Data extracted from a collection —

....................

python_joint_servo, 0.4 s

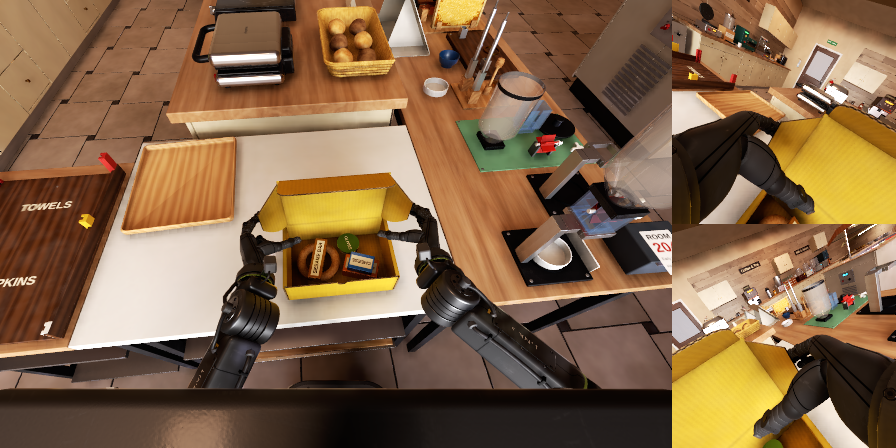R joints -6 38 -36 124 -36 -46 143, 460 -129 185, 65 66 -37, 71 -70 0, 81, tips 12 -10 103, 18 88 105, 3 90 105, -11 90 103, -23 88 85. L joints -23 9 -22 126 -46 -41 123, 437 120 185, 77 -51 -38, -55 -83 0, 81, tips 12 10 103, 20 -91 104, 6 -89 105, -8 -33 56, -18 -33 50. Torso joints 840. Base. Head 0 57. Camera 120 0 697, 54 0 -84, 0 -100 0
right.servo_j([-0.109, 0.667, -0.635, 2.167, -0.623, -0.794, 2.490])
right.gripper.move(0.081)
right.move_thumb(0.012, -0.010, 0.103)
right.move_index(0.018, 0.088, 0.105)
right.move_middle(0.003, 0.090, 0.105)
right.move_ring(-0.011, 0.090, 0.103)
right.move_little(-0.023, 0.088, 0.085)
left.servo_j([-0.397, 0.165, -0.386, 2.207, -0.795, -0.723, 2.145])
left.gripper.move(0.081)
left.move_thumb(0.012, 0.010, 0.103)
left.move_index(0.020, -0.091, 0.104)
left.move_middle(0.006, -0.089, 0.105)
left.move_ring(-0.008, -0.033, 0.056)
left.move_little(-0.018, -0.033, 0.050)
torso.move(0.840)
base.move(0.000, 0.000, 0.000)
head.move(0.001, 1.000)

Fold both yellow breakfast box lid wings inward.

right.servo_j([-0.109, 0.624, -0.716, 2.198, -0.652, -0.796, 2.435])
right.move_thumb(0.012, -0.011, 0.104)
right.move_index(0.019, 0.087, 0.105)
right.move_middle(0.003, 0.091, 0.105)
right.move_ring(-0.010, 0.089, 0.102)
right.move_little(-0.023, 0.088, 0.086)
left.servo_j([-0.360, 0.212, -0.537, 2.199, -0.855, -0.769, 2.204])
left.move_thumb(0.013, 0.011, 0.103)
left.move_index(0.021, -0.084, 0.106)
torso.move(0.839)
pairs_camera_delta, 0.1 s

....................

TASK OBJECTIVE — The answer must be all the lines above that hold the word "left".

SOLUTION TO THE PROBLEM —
left.servo_j([-0.397, 0.165, -0.386, 2.207, -0.795, -0.723, 2.145])
left.gripper.move(0.081)
left.move_thumb(0.012, 0.010, 0.103)
left.move_index(0.020, -0.091, 0.104)
left.move_middle(0.006, -0.089, 0.105)
left.move_ring(-0.008, -0.033, 0.056)
left.move_little(-0.018, -0.033, 0.050)
left.servo_j([-0.360, 0.212, -0.537, 2.199, -0.855, -0.769, 2.204])
left.move_thumb(0.013, 0.011, 0.103)
left.move_index(0.021, -0.084, 0.106)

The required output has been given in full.